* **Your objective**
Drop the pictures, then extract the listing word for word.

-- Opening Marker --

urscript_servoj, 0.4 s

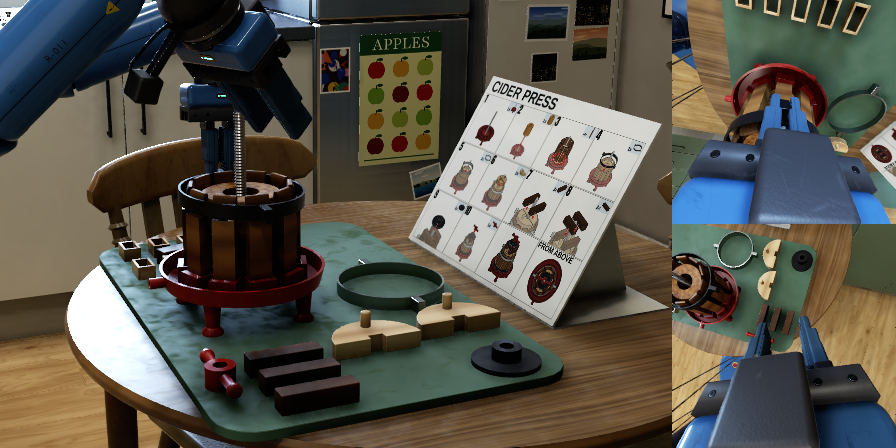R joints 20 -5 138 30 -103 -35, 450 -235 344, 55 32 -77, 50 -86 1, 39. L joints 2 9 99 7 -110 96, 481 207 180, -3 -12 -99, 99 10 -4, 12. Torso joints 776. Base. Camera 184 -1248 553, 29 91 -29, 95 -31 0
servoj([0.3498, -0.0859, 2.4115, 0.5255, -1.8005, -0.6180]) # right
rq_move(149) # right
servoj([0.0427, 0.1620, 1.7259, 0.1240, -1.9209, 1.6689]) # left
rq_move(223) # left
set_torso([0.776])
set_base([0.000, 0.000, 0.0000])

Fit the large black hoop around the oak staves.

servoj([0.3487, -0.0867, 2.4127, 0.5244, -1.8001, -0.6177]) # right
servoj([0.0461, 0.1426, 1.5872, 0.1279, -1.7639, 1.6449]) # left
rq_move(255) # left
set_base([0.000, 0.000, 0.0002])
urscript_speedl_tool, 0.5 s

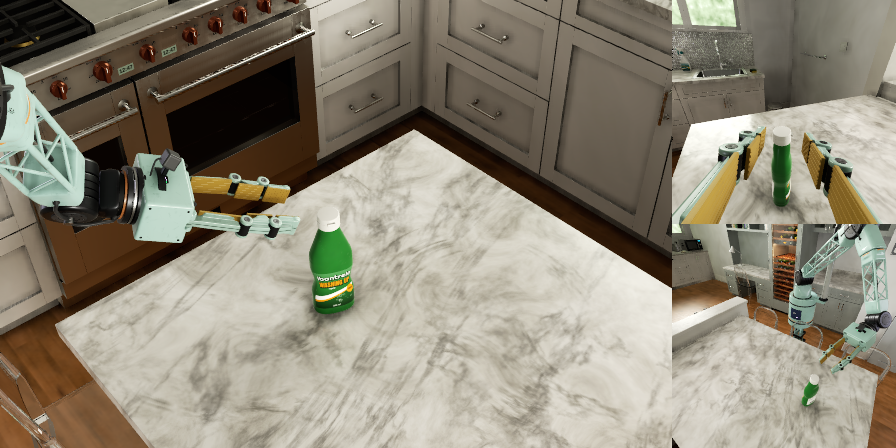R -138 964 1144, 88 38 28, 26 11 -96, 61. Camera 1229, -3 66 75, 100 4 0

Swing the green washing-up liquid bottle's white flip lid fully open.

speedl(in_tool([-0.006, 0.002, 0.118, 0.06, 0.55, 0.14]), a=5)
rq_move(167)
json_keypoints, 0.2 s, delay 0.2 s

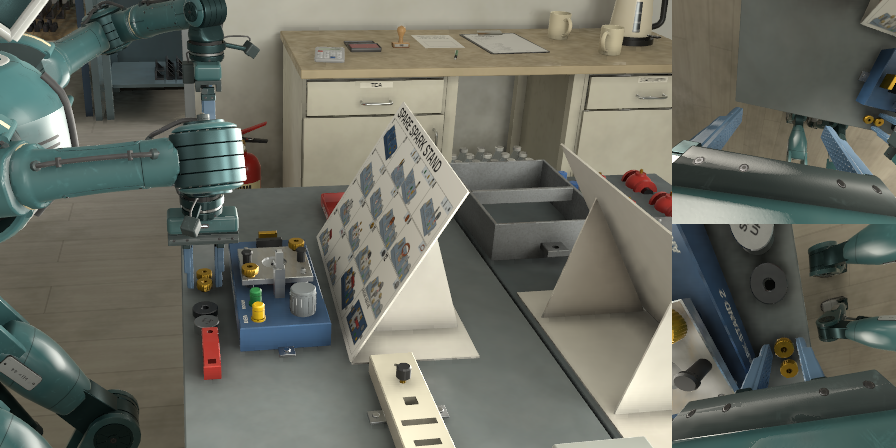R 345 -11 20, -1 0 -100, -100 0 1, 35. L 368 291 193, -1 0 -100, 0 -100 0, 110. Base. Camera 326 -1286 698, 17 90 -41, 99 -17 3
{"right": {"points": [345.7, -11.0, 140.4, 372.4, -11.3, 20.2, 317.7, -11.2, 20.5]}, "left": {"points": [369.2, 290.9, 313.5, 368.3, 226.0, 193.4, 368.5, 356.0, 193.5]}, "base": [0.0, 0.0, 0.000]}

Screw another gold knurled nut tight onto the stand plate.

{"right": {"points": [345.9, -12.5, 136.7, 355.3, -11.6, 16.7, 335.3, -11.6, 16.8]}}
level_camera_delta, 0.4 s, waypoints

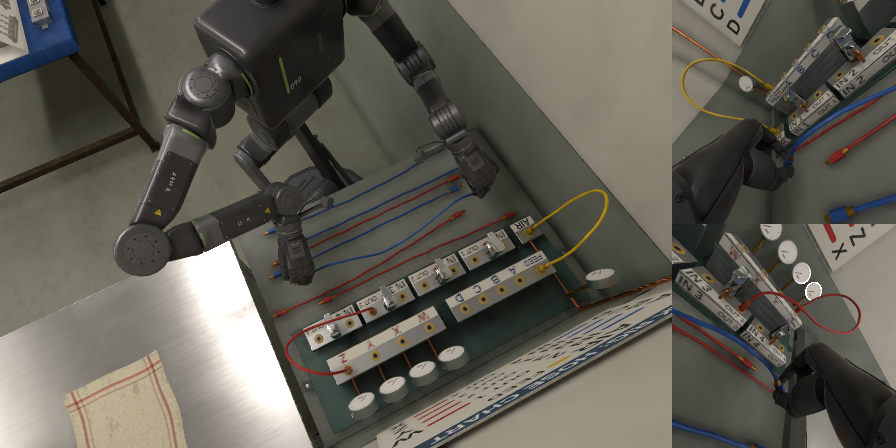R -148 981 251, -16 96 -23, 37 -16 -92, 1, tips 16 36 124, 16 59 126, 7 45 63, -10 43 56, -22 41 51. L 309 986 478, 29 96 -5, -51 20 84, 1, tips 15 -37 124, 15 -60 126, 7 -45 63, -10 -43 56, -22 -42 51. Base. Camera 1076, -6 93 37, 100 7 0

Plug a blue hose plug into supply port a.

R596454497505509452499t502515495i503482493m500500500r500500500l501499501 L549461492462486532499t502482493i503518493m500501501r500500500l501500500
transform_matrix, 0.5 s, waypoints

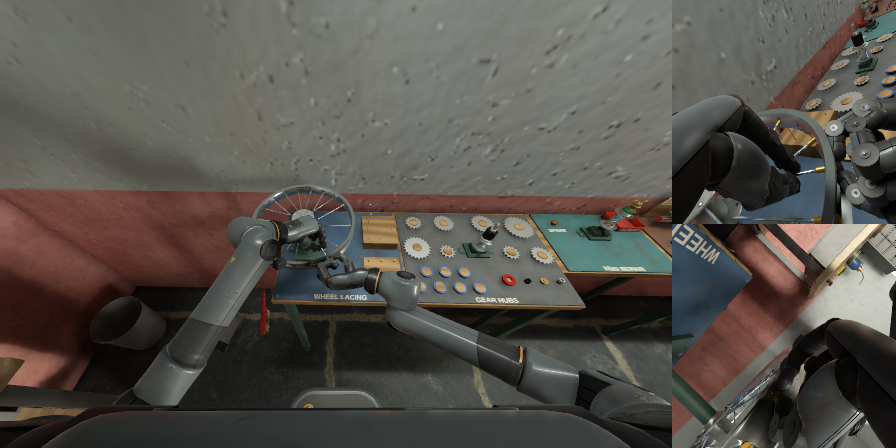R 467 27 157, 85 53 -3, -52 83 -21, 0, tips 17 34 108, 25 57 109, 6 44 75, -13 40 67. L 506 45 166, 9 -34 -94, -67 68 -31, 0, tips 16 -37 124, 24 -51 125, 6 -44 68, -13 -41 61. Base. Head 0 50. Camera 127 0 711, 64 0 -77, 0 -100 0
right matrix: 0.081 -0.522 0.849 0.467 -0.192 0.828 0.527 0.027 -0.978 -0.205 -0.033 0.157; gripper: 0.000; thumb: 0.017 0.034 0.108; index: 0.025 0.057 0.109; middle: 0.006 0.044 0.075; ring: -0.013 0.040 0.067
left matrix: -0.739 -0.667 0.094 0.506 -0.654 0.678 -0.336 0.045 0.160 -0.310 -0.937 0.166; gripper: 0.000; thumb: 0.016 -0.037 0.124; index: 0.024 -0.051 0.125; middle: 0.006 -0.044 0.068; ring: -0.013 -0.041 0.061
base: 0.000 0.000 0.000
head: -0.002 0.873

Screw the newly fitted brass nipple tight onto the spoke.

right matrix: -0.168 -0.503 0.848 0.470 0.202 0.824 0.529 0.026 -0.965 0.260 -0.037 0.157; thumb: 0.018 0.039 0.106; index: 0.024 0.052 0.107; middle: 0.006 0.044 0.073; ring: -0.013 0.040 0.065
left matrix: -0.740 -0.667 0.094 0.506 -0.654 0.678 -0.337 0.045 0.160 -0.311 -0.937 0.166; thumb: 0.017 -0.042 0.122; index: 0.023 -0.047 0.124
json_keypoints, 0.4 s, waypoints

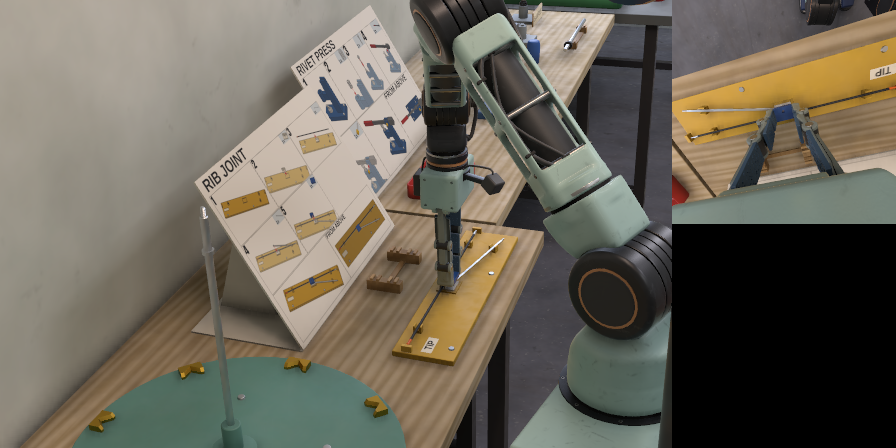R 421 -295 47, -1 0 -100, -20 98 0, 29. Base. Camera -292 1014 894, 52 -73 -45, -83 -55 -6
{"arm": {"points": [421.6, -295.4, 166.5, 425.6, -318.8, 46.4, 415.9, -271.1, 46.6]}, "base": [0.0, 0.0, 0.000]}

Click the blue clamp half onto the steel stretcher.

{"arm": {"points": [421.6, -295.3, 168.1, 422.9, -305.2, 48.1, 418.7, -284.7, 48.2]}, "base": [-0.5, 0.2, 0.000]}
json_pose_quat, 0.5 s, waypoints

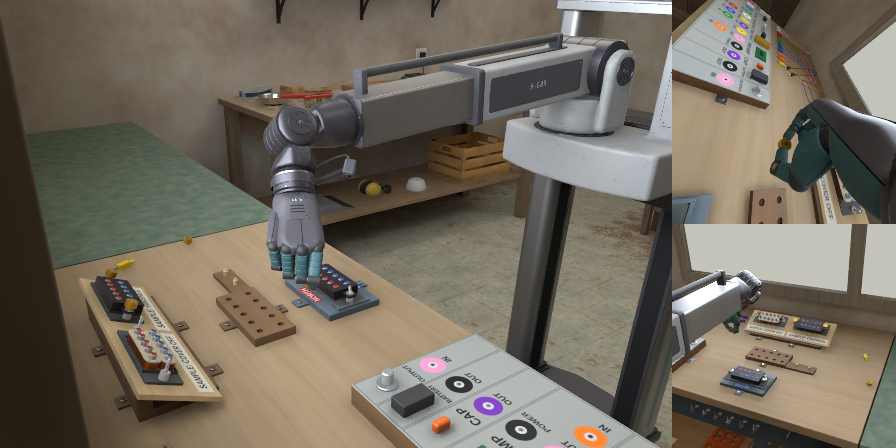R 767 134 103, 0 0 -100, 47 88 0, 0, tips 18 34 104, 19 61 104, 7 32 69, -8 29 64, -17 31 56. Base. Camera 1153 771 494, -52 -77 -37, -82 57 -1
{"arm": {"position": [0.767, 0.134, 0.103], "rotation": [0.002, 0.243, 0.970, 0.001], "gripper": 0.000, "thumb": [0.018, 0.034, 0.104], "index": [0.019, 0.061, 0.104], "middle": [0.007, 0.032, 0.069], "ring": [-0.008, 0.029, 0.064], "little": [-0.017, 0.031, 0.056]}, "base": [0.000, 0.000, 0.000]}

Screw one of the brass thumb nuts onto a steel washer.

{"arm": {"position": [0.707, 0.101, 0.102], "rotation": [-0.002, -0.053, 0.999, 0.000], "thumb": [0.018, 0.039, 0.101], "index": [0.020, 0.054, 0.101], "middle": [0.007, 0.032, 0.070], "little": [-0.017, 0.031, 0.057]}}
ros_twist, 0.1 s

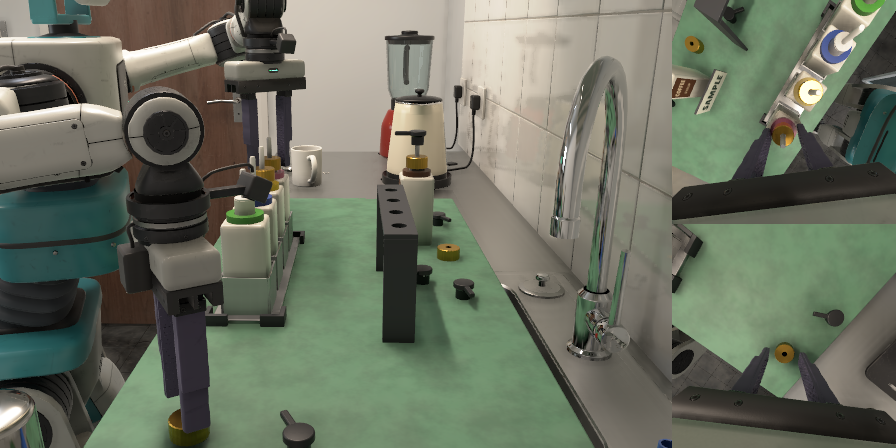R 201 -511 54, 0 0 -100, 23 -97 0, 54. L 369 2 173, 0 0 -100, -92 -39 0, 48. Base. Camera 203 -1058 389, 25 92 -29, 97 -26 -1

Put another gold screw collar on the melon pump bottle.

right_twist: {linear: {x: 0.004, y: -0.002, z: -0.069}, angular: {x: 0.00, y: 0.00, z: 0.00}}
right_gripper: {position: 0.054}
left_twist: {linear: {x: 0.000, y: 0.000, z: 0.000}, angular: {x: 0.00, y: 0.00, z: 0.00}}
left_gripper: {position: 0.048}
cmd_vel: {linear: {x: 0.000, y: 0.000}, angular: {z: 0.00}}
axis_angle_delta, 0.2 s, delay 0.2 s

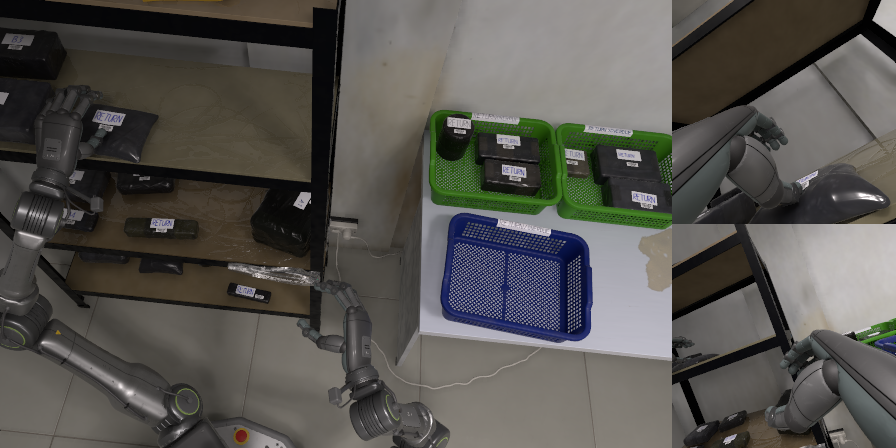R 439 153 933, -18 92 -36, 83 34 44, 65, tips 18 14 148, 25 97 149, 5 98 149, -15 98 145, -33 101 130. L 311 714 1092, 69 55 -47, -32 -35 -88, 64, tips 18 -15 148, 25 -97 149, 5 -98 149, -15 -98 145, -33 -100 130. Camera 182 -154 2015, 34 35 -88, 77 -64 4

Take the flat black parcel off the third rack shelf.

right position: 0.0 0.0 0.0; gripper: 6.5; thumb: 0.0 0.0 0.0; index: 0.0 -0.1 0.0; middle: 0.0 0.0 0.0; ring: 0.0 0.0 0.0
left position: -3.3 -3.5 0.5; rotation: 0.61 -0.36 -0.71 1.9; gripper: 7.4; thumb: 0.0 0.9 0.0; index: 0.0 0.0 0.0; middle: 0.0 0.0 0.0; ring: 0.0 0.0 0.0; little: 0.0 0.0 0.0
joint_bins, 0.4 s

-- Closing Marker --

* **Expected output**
urscript_servoj, 0.4 s

R joints 20 -5 138 30 -103 -35, 450 -235 344, 55 32 -77, 50 -86 1, 39. L joints 2 9 99 7 -110 96, 481 207 180, -3 -12 -99, 99 10 -4, 12. Torso joints 776. Base. Camera 184 -1248 553, 29 91 -29, 95 -31 0
servoj([0.3498, -0.0859, 2.4115, 0.5255, -1.8005, -0.6180]) # right
rq_move(149) # right
servoj([0.0427, 0.1620, 1.7259, 0.1240, -1.9209, 1.6689]) # left
rq_move(223) # left
set_torso([0.776])
set_base([0.000, 0.000, 0.0000])

Fit the large black hoop around the oak staves.

servoj([0.3487, -0.0867, 2.4127, 0.5244, -1.8001, -0.6177]) # right
servoj([0.0461, 0.1426, 1.5872, 0.1279, -1.7639, 1.6449]) # left
rq_move(255) # left
set_base([0.000, 0.000, 0.0002])
urscript_speedl_tool, 0.5 s

R -138 964 1144, 88 38 28, 26 11 -96, 61. Camera 1229, -3 66 75, 100 4 0

Swing the green washing-up liquid bottle's white flip lid fully open.

speedl(in_tool([-0.006, 0.002, 0.118, 0.06, 0.55, 0.14]), a=5)
rq_move(167)
json_keypoints, 0.2 s, delay 0.2 s

R 345 -11 20, -1 0 -100, -100 0 1, 35. L 368 291 193, -1 0 -100, 0 -100 0, 110. Base. Camera 326 -1286 698, 17 90 -41, 99 -17 3
{"right": {"points": [345.7, -11.0, 140.4, 372.4, -11.3, 20.2, 317.7, -11.2, 20.5]}, "left": {"points": [369.2, 290.9, 313.5, 368.3, 226.0, 193.4, 368.5, 356.0, 193.5]}, "base": [0.0, 0.0, 0.000]}

Screw another gold knurled nut tight onto the stand plate.

{"right": {"points": [345.9, -12.5, 136.7, 355.3, -11.6, 16.7, 335.3, -11.6, 16.8]}}
level_camera_delta, 0.4 s, waypoints

R -148 981 251, -16 96 -23, 37 -16 -92, 1, tips 16 36 124, 16 59 126, 7 45 63, -10 43 56, -22 41 51. L 309 986 478, 29 96 -5, -51 20 84, 1, tips 15 -37 124, 15 -60 126, 7 -45 63, -10 -43 56, -22 -42 51. Base. Camera 1076, -6 93 37, 100 7 0

Plug a blue hose plug into supply port a.

R596454497505509452499t502515495i503482493m500500500r500500500l501499501 L549461492462486532499t502482493i503518493m500501501r500500500l501500500
transform_matrix, 0.5 s, waypoints

R 467 27 157, 85 53 -3, -52 83 -21, 0, tips 17 34 108, 25 57 109, 6 44 75, -13 40 67. L 506 45 166, 9 -34 -94, -67 68 -31, 0, tips 16 -37 124, 24 -51 125, 6 -44 68, -13 -41 61. Base. Head 0 50. Camera 127 0 711, 64 0 -77, 0 -100 0
right matrix: 0.081 -0.522 0.849 0.467 -0.192 0.828 0.527 0.027 -0.978 -0.205 -0.033 0.157; gripper: 0.000; thumb: 0.017 0.034 0.108; index: 0.025 0.057 0.109; middle: 0.006 0.044 0.075; ring: -0.013 0.040 0.067
left matrix: -0.739 -0.667 0.094 0.506 -0.654 0.678 -0.336 0.045 0.160 -0.310 -0.937 0.166; gripper: 0.000; thumb: 0.016 -0.037 0.124; index: 0.024 -0.051 0.125; middle: 0.006 -0.044 0.068; ring: -0.013 -0.041 0.061
base: 0.000 0.000 0.000
head: -0.002 0.873

Screw the newly fitted brass nipple tight onto the spoke.

right matrix: -0.168 -0.503 0.848 0.470 0.202 0.824 0.529 0.026 -0.965 0.260 -0.037 0.157; thumb: 0.018 0.039 0.106; index: 0.024 0.052 0.107; middle: 0.006 0.044 0.073; ring: -0.013 0.040 0.065
left matrix: -0.740 -0.667 0.094 0.506 -0.654 0.678 -0.337 0.045 0.160 -0.311 -0.937 0.166; thumb: 0.017 -0.042 0.122; index: 0.023 -0.047 0.124
json_keypoints, 0.4 s, waypoints

R 421 -295 47, -1 0 -100, -20 98 0, 29. Base. Camera -292 1014 894, 52 -73 -45, -83 -55 -6
{"arm": {"points": [421.6, -295.4, 166.5, 425.6, -318.8, 46.4, 415.9, -271.1, 46.6]}, "base": [0.0, 0.0, 0.000]}

Click the blue clamp half onto the steel stretcher.

{"arm": {"points": [421.6, -295.3, 168.1, 422.9, -305.2, 48.1, 418.7, -284.7, 48.2]}, "base": [-0.5, 0.2, 0.000]}
json_pose_quat, 0.5 s, waypoints

R 767 134 103, 0 0 -100, 47 88 0, 0, tips 18 34 104, 19 61 104, 7 32 69, -8 29 64, -17 31 56. Base. Camera 1153 771 494, -52 -77 -37, -82 57 -1
{"arm": {"position": [0.767, 0.134, 0.103], "rotation": [0.002, 0.243, 0.970, 0.001], "gripper": 0.000, "thumb": [0.018, 0.034, 0.104], "index": [0.019, 0.061, 0.104], "middle": [0.007, 0.032, 0.069], "ring": [-0.008, 0.029, 0.064], "little": [-0.017, 0.031, 0.056]}, "base": [0.000, 0.000, 0.000]}

Screw one of the brass thumb nuts onto a steel washer.

{"arm": {"position": [0.707, 0.101, 0.102], "rotation": [-0.002, -0.053, 0.999, 0.000], "thumb": [0.018, 0.039, 0.101], "index": [0.020, 0.054, 0.101], "middle": [0.007, 0.032, 0.070], "little": [-0.017, 0.031, 0.057]}}
ros_twist, 0.1 s

R 201 -511 54, 0 0 -100, 23 -97 0, 54. L 369 2 173, 0 0 -100, -92 -39 0, 48. Base. Camera 203 -1058 389, 25 92 -29, 97 -26 -1

Put another gold screw collar on the melon pump bottle.

right_twist: {linear: {x: 0.004, y: -0.002, z: -0.069}, angular: {x: 0.00, y: 0.00, z: 0.00}}
right_gripper: {position: 0.054}
left_twist: {linear: {x: 0.000, y: 0.000, z: 0.000}, angular: {x: 0.00, y: 0.00, z: 0.00}}
left_gripper: {position: 0.048}
cmd_vel: {linear: {x: 0.000, y: 0.000}, angular: {z: 0.00}}
axis_angle_delta, 0.2 s, delay 0.2 s

R 439 153 933, -18 92 -36, 83 34 44, 65, tips 18 14 148, 25 97 149, 5 98 149, -15 98 145, -33 101 130. L 311 714 1092, 69 55 -47, -32 -35 -88, 64, tips 18 -15 148, 25 -97 149, 5 -98 149, -15 -98 145, -33 -100 130. Camera 182 -154 2015, 34 35 -88, 77 -64 4

Take the flat black parcel off the third rack shelf.

right position: 0.0 0.0 0.0; gripper: 6.5; thumb: 0.0 0.0 0.0; index: 0.0 -0.1 0.0; middle: 0.0 0.0 0.0; ring: 0.0 0.0 0.0
left position: -3.3 -3.5 0.5; rotation: 0.61 -0.36 -0.71 1.9; gripper: 7.4; thumb: 0.0 0.9 0.0; index: 0.0 0.0 0.0; middle: 0.0 0.0 0.0; ring: 0.0 0.0 0.0; little: 0.0 0.0 0.0
joint_bins, 0.4 s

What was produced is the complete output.